Le secret du mercredi

Le secret c'est mon métier. Dans ma carrière, j'en ai protégé plus d'un des secrets.

Et puis j'avais été formé. Je savais que pour qu'un grand secret soit gardé il fallait en créer un second ; plus petit et souvent moins important, pour s'en servir de leurre et ainsi focaliser l'attention des intrigants.



A ce moment-là de ma carrière, mon Président était surnommé le Florentin. Et des mystères il en avait.
Il avait décidé de créer un groupe d'apprentis sorciers qu'il avait installé au château afin de protéger sa personne et son entourage des indiscrets.
Notre service était tombé en disgrâce, et surtout il avait bien trop peur de nos méthodes qui par le passé avaient fait leurs preuves. Pas de bavure, mais des résultats !
Alors une équipe de militaires, à ses ordres, écoutaient les conversations téléphoniques de ceux qui auraient pu connaître le grand secret et le révéler. Un secret d'Etat !

Des dizaines de journalistes, écrivains, comédiens faisaient l'objet d'écoutes illégales !

Le Président vivait de nombreuses vies publiques et privées. Il avait aussi certaines habitudes qui ne facilitaient pas sa protection.
Tous les mercredis, il prenait son super puma de l'école militaire pour une destination qui au début restait inconnue de tous ou de très peu. Par la suite, dès 1994, on apprendra quel était le plan de vol rituel du pilote ! Que le secret longtemps si bien gardé n'était qu'humain. Le secret d'un Président qui aimait les femmes et que celles-ci étaient siennes : mère et fille.
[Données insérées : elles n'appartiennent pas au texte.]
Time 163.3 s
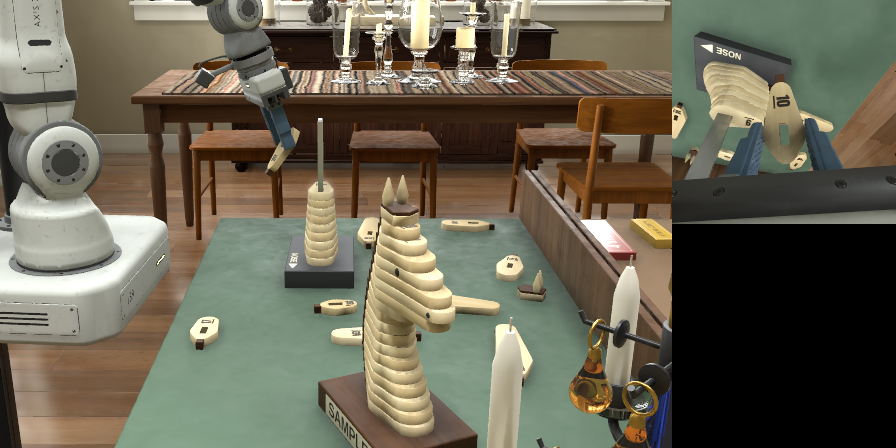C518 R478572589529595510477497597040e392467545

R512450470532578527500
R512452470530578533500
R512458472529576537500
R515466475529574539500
Le super puma atterrissait à Rambouillet, puis une voiture l'emmenait non loin de là, retrouver une alcôve très privée, une autre vie intime...
Un de ses conseillers affirmait que son Président avait fait le choix de vivre sa vie comme s'il était mort, naturellement inspiré par des existences multiples et un don rare d'ubiquité.

Malgré l'omniprésence de ses services de protection rapprochée, il avait réussi à s'organiser ses moments de tranquillité loin du château. Presque en disgrâce aux yeux du Prince, le service à Rambouillet était sur son territoire.
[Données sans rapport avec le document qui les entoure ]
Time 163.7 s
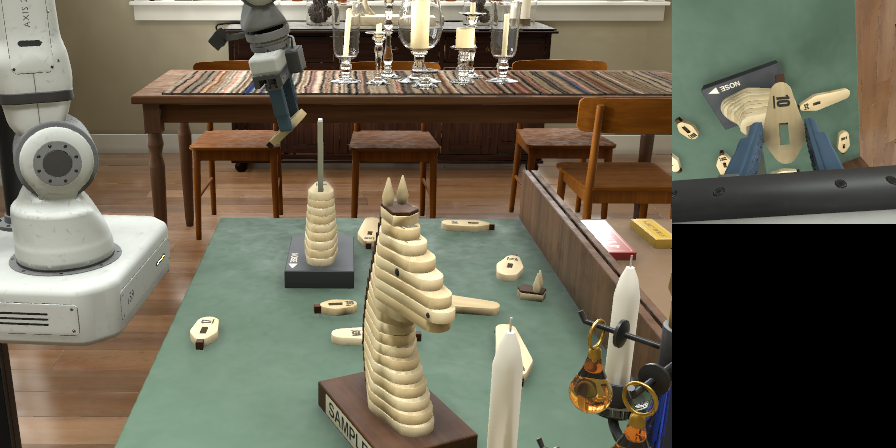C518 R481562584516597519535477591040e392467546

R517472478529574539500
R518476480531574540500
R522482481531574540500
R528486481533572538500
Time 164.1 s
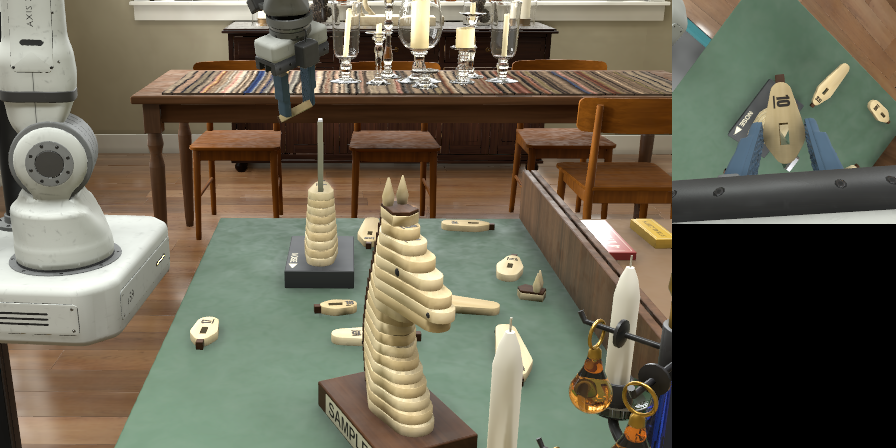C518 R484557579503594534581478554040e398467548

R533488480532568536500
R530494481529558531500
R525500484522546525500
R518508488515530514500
Ayant une bonne connaissance des aspirations culturelles du Président et toujours en contact avec son cabinet, je décidais de proposer à sa garde rapprochée de divulguer à ceux qui voulaient l'entendre la réelle destination des vols du super puma du mercredi : Rambouillet, vallée de Chevreuse...
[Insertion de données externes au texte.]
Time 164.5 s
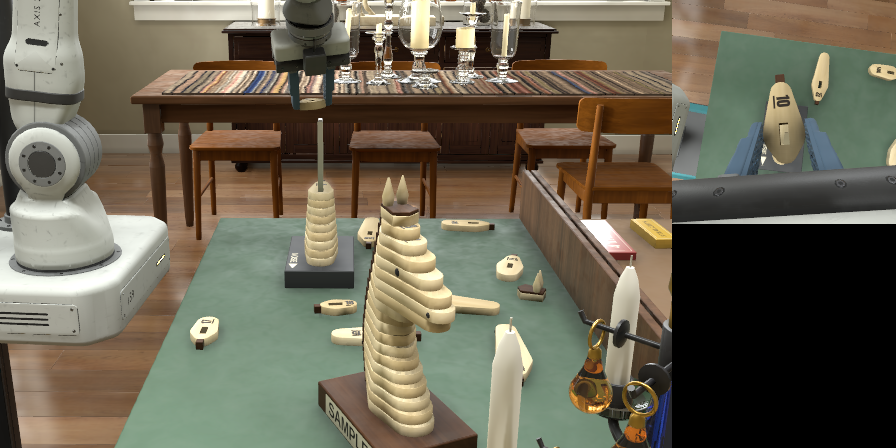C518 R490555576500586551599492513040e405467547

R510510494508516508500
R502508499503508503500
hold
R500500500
Je savais qu'il relisait souvent un auteur qui habitait non loin de là : l'auteur du Roi des Aulnes, de Vendredi. M. T. n'était pourtant pas ce qu'on pouvait appeler à l'époque un écrivain de l'intelligentsia de gauche, il avait plutôt une réputation de droite modérée. Je proposais alors aux confidents de communiquer sur les rencontres du Président et de l'écrivain.

Aucun courtisan du château n'aurait osé s'interroger sur ces rendez-vous puisque le Président était socialiste et l'auteur de droite. Demander pourquoi il allait le rejoindre toutes les semaines à coup d'hélicoptère aurait été du plus mauvais effet sous peine de connaître une infortune certaine.

Le secret dès lors pouvait être bien gardé, l'écrivain était devenu notre complice malgré lui. Il tint bon

Presque 20 ans ! Et je suis fier, aujourd'hui et même en paix.

Le stratagème des visites du mercredi à l'auteur de Vendredi, c'était mon petit secret.